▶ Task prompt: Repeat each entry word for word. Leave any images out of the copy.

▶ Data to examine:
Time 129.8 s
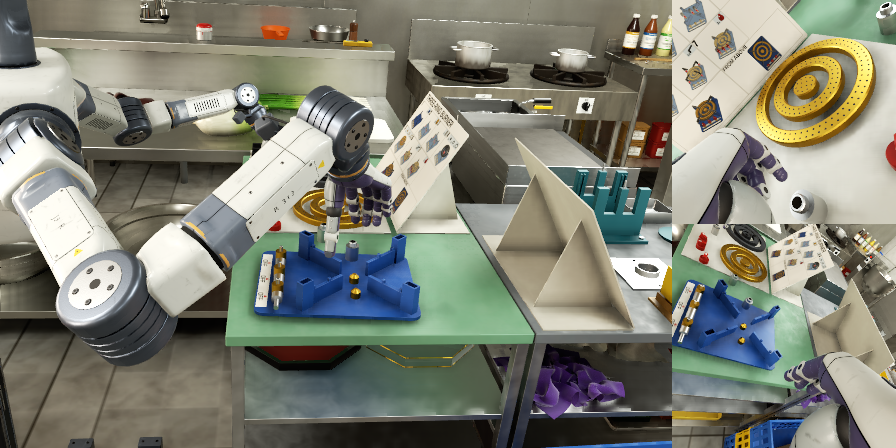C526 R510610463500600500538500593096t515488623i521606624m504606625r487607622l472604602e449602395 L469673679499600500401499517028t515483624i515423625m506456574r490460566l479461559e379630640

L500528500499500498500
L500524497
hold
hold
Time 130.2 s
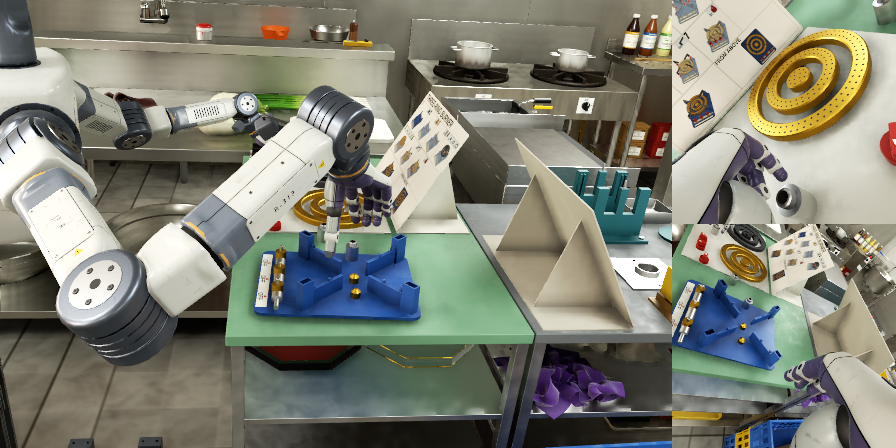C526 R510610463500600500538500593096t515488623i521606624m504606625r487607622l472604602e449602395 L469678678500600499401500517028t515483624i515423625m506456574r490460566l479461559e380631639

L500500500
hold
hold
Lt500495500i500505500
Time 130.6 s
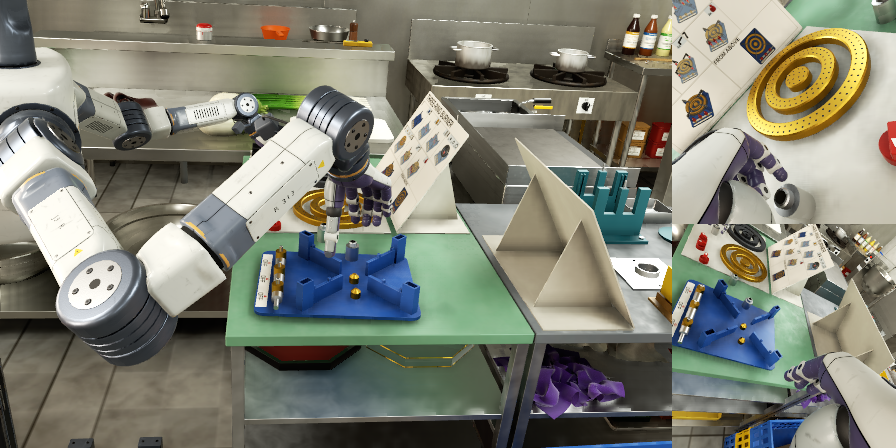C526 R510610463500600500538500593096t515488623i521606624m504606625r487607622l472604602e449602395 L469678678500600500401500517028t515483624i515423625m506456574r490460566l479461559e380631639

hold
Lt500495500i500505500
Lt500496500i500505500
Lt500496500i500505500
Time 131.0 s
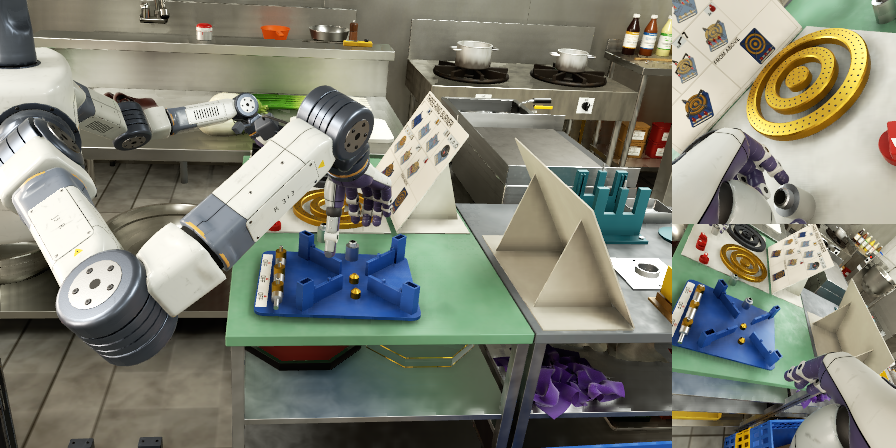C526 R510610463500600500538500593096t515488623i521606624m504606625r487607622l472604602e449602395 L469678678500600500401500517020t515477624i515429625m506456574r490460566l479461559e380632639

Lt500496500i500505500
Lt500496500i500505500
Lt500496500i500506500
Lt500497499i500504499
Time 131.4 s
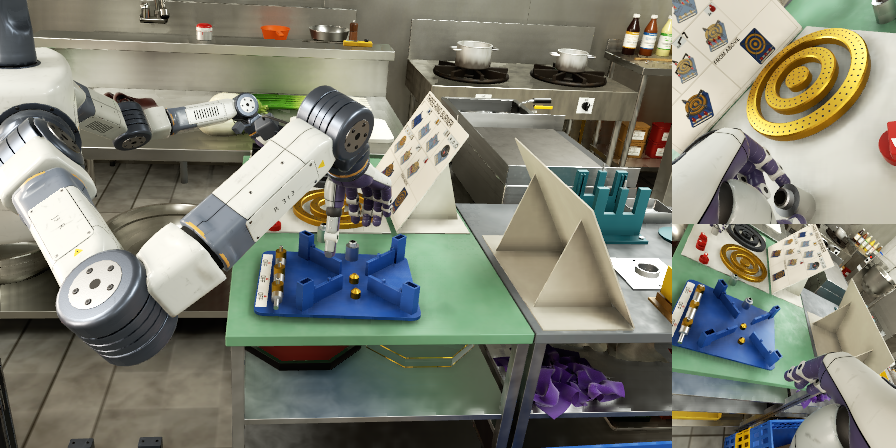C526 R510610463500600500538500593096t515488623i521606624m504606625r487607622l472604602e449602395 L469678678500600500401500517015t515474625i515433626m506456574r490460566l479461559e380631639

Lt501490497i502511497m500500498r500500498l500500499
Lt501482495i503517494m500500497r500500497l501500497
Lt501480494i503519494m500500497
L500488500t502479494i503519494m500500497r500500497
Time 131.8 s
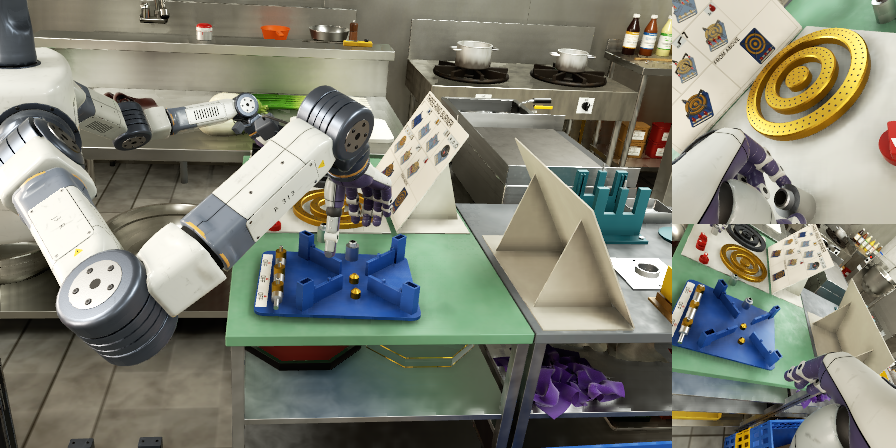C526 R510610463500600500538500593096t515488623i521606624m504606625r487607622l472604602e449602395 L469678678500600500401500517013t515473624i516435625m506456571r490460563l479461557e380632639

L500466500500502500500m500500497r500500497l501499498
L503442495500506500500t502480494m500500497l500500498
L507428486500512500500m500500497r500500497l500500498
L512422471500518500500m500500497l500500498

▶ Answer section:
Time 129.8 s
C526 R510610463500600500538500593096t515488623i521606624m504606625r487607622l472604602e449602395 L469673679499600500401499517028t515483624i515423625m506456574r490460566l479461559e379630640

L500528500499500498500
L500524497
hold
hold
Time 130.2 s
C526 R510610463500600500538500593096t515488623i521606624m504606625r487607622l472604602e449602395 L469678678500600499401500517028t515483624i515423625m506456574r490460566l479461559e380631639

L500500500
hold
hold
Lt500495500i500505500
Time 130.6 s
C526 R510610463500600500538500593096t515488623i521606624m504606625r487607622l472604602e449602395 L469678678500600500401500517028t515483624i515423625m506456574r490460566l479461559e380631639

hold
Lt500495500i500505500
Lt500496500i500505500
Lt500496500i500505500
Time 131.0 s
C526 R510610463500600500538500593096t515488623i521606624m504606625r487607622l472604602e449602395 L469678678500600500401500517020t515477624i515429625m506456574r490460566l479461559e380632639

Lt500496500i500505500
Lt500496500i500505500
Lt500496500i500506500
Lt500497499i500504499
Time 131.4 s
C526 R510610463500600500538500593096t515488623i521606624m504606625r487607622l472604602e449602395 L469678678500600500401500517015t515474625i515433626m506456574r490460566l479461559e380631639

Lt501490497i502511497m500500498r500500498l500500499
Lt501482495i503517494m500500497r500500497l501500497
Lt501480494i503519494m500500497
L500488500t502479494i503519494m500500497r500500497
Time 131.8 s
C526 R510610463500600500538500593096t515488623i521606624m504606625r487607622l472604602e449602395 L469678678500600500401500517013t515473624i516435625m506456571r490460563l479461557e380632639

L500466500500502500500m500500497r500500497l501499498
L503442495500506500500t502480494m500500497l500500498
L507428486500512500500m500500497r500500497l500500498
L512422471500518500500m500500497l500500498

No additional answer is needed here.